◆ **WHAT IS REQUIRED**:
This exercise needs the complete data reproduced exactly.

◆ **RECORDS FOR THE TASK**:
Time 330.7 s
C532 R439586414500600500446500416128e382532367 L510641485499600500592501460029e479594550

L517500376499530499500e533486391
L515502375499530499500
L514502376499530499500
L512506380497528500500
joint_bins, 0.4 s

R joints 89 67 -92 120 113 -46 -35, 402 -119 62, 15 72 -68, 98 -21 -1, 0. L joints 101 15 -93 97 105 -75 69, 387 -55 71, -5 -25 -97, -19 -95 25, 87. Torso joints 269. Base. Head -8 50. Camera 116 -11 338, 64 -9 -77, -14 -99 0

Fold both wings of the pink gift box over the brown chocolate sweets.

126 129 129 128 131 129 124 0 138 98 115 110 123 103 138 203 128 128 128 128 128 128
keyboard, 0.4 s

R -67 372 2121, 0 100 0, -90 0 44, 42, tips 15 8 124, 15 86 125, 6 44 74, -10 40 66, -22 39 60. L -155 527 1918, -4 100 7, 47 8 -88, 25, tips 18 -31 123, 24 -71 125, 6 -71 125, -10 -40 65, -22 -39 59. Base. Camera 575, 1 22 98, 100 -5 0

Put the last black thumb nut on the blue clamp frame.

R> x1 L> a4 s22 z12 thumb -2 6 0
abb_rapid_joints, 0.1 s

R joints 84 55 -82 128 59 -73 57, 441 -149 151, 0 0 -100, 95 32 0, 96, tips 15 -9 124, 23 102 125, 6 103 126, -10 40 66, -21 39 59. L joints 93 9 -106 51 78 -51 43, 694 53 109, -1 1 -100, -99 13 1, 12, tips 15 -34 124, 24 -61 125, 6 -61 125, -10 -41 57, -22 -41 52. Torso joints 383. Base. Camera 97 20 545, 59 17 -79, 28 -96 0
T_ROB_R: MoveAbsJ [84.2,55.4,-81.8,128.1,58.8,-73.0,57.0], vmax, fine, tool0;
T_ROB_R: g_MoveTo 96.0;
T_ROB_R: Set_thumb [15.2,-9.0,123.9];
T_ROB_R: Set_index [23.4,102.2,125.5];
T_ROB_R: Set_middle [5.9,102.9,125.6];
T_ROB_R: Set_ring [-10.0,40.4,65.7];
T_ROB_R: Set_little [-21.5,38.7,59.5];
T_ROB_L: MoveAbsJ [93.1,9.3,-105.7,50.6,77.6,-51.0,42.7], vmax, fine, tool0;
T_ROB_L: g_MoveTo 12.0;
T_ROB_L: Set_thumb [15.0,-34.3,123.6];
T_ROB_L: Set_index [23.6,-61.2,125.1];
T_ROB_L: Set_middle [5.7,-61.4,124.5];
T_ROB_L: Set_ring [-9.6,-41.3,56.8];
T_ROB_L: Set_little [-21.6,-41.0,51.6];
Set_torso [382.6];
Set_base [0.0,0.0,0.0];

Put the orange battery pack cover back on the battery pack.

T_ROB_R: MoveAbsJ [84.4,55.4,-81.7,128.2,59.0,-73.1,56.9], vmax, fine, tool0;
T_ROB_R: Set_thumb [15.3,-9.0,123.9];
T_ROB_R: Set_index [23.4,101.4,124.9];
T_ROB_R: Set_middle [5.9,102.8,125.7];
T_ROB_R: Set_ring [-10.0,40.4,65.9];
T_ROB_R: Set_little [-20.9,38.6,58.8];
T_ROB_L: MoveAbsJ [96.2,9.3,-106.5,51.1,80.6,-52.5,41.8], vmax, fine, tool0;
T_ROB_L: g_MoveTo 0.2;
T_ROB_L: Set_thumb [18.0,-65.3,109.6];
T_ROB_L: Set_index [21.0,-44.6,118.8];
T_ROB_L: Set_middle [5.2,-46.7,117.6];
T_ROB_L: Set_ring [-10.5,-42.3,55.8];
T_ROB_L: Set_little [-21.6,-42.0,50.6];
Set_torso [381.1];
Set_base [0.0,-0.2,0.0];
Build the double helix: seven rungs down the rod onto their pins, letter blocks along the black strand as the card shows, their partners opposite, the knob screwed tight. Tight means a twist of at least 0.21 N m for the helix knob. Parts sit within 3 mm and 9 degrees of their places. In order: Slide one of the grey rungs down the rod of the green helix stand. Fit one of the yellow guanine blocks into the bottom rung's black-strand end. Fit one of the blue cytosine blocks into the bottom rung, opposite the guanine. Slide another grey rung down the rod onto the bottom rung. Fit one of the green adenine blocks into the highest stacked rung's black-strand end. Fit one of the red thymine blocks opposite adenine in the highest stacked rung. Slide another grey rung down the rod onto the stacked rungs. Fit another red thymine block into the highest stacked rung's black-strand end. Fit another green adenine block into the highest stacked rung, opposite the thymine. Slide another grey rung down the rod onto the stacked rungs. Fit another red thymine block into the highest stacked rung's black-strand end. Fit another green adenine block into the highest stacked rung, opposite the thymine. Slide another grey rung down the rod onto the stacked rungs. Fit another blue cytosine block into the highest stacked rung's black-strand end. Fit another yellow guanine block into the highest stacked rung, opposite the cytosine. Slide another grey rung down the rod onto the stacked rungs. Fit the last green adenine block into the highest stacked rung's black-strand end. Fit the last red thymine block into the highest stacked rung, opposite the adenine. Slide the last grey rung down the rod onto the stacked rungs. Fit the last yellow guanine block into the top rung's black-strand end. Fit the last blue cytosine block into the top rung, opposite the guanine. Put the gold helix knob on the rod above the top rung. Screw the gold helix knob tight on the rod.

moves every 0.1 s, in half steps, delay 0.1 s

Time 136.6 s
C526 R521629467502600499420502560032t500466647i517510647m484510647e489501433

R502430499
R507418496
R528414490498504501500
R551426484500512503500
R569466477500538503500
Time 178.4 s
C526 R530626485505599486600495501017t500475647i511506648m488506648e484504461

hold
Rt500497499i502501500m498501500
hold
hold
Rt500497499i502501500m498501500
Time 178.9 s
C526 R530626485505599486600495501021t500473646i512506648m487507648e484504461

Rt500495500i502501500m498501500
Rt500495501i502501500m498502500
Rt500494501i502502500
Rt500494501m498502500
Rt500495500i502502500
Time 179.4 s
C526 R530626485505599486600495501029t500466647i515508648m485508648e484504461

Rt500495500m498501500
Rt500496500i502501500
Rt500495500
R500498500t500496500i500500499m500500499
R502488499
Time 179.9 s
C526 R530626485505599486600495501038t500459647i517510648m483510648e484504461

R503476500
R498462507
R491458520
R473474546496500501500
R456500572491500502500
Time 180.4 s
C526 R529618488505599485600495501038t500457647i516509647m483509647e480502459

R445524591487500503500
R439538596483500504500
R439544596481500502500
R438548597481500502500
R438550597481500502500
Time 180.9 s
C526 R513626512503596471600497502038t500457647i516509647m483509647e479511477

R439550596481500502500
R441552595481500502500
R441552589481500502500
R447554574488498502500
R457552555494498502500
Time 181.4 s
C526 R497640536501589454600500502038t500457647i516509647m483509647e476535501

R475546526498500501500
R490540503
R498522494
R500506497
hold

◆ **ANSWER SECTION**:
Time 330.7 s
C532 R439586414500600500446500416128e382532367 L510641485499600500592501460029e479594550

L517500376499530499500e533486391
L515502375499530499500
L514502376499530499500
L512506380497528500500
joint_bins, 0.4 s

R joints 89 67 -92 120 113 -46 -35, 402 -119 62, 15 72 -68, 98 -21 -1, 0. L joints 101 15 -93 97 105 -75 69, 387 -55 71, -5 -25 -97, -19 -95 25, 87. Torso joints 269. Base. Head -8 50. Camera 116 -11 338, 64 -9 -77, -14 -99 0

Fold both wings of the pink gift box over the brown chocolate sweets.

126 129 129 128 131 129 124 0 138 98 115 110 123 103 138 203 128 128 128 128 128 128
keyboard, 0.4 s

R -67 372 2121, 0 100 0, -90 0 44, 42, tips 15 8 124, 15 86 125, 6 44 74, -10 40 66, -22 39 60. L -155 527 1918, -4 100 7, 47 8 -88, 25, tips 18 -31 123, 24 -71 125, 6 -71 125, -10 -40 65, -22 -39 59. Base. Camera 575, 1 22 98, 100 -5 0

Put the last black thumb nut on the blue clamp frame.

R> x1 L> a4 s22 z12 thumb -2 6 0
abb_rapid_joints, 0.1 s

R joints 84 55 -82 128 59 -73 57, 441 -149 151, 0 0 -100, 95 32 0, 96, tips 15 -9 124, 23 102 125, 6 103 126, -10 40 66, -21 39 59. L joints 93 9 -106 51 78 -51 43, 694 53 109, -1 1 -100, -99 13 1, 12, tips 15 -34 124, 24 -61 125, 6 -61 125, -10 -41 57, -22 -41 52. Torso joints 383. Base. Camera 97 20 545, 59 17 -79, 28 -96 0
T_ROB_R: MoveAbsJ [84.2,55.4,-81.8,128.1,58.8,-73.0,57.0], vmax, fine, tool0;
T_ROB_R: g_MoveTo 96.0;
T_ROB_R: Set_thumb [15.2,-9.0,123.9];
T_ROB_R: Set_index [23.4,102.2,125.5];
T_ROB_R: Set_middle [5.9,102.9,125.6];
T_ROB_R: Set_ring [-10.0,40.4,65.7];
T_ROB_R: Set_little [-21.5,38.7,59.5];
T_ROB_L: MoveAbsJ [93.1,9.3,-105.7,50.6,77.6,-51.0,42.7], vmax, fine, tool0;
T_ROB_L: g_MoveTo 12.0;
T_ROB_L: Set_thumb [15.0,-34.3,123.6];
T_ROB_L: Set_index [23.6,-61.2,125.1];
T_ROB_L: Set_middle [5.7,-61.4,124.5];
T_ROB_L: Set_ring [-9.6,-41.3,56.8];
T_ROB_L: Set_little [-21.6,-41.0,51.6];
Set_torso [382.6];
Set_base [0.0,0.0,0.0];

Put the orange battery pack cover back on the battery pack.

T_ROB_R: MoveAbsJ [84.4,55.4,-81.7,128.2,59.0,-73.1,56.9], vmax, fine, tool0;
T_ROB_R: Set_thumb [15.3,-9.0,123.9];
T_ROB_R: Set_index [23.4,101.4,124.9];
T_ROB_R: Set_middle [5.9,102.8,125.7];
T_ROB_R: Set_ring [-10.0,40.4,65.9];
T_ROB_R: Set_little [-20.9,38.6,58.8];
T_ROB_L: MoveAbsJ [96.2,9.3,-106.5,51.1,80.6,-52.5,41.8], vmax, fine, tool0;
T_ROB_L: g_MoveTo 0.2;
T_ROB_L: Set_thumb [18.0,-65.3,109.6];
T_ROB_L: Set_index [21.0,-44.6,118.8];
T_ROB_L: Set_middle [5.2,-46.7,117.6];
T_ROB_L: Set_ring [-10.5,-42.3,55.8];
T_ROB_L: Set_little [-21.6,-42.0,50.6];
Set_torso [381.1];
Set_base [0.0,-0.2,0.0];
Build the double helix: seven rungs down the rod onto their pins, letter blocks along the black strand as the card shows, their partners opposite, the knob screwed tight. Tight means a twist of at least 0.21 N m for the helix knob. Parts sit within 3 mm and 9 degrees of their places. In order: Slide one of the grey rungs down the rod of the green helix stand. Fit one of the yellow guanine blocks into the bottom rung's black-strand end. Fit one of the blue cytosine blocks into the bottom rung, opposite the guanine. Slide another grey rung down the rod onto the bottom rung. Fit one of the green adenine blocks into the highest stacked rung's black-strand end. Fit one of the red thymine blocks opposite adenine in the highest stacked rung. Slide another grey rung down the rod onto the stacked rungs. Fit another red thymine block into the highest stacked rung's black-strand end. Fit another green adenine block into the highest stacked rung, opposite the thymine. Slide another grey rung down the rod onto the stacked rungs. Fit another red thymine block into the highest stacked rung's black-strand end. Fit another green adenine block into the highest stacked rung, opposite the thymine. Slide another grey rung down the rod onto the stacked rungs. Fit another blue cytosine block into the highest stacked rung's black-strand end. Fit another yellow guanine block into the highest stacked rung, opposite the cytosine. Slide another grey rung down the rod onto the stacked rungs. Fit the last green adenine block into the highest stacked rung's black-strand end. Fit the last red thymine block into the highest stacked rung, opposite the adenine. Slide the last grey rung down the rod onto the stacked rungs. Fit the last yellow guanine block into the top rung's black-strand end. Fit the last blue cytosine block into the top rung, opposite the guanine. Put the gold helix knob on the rod above the top rung. Screw the gold helix knob tight on the rod.

moves every 0.1 s, in half steps, delay 0.1 s

Time 136.6 s
C526 R521629467502600499420502560032t500466647i517510647m484510647e489501433

R502430499
R507418496
R528414490498504501500
R551426484500512503500
R569466477500538503500
Time 178.4 s
C526 R530626485505599486600495501017t500475647i511506648m488506648e484504461

hold
Rt500497499i502501500m498501500
hold
hold
Rt500497499i502501500m498501500
Time 178.9 s
C526 R530626485505599486600495501021t500473646i512506648m487507648e484504461

Rt500495500i502501500m498501500
Rt500495501i502501500m498502500
Rt500494501i502502500
Rt500494501m498502500
Rt500495500i502502500
Time 179.4 s
C526 R530626485505599486600495501029t500466647i515508648m485508648e484504461

Rt500495500m498501500
Rt500496500i502501500
Rt500495500
R500498500t500496500i500500499m500500499
R502488499
Time 179.9 s
C526 R530626485505599486600495501038t500459647i517510648m483510648e484504461

R503476500
R498462507
R491458520
R473474546496500501500
R456500572491500502500
Time 180.4 s
C526 R529618488505599485600495501038t500457647i516509647m483509647e480502459

R445524591487500503500
R439538596483500504500
R439544596481500502500
R438548597481500502500
R438550597481500502500
Time 180.9 s
C526 R513626512503596471600497502038t500457647i516509647m483509647e479511477

R439550596481500502500
R441552595481500502500
R441552589481500502500
R447554574488498502500
R457552555494498502500
Time 181.4 s
C526 R497640536501589454600500502038t500457647i516509647m483509647e476535501

R475546526498500501500
R490540503
R498522494
R500506497
hold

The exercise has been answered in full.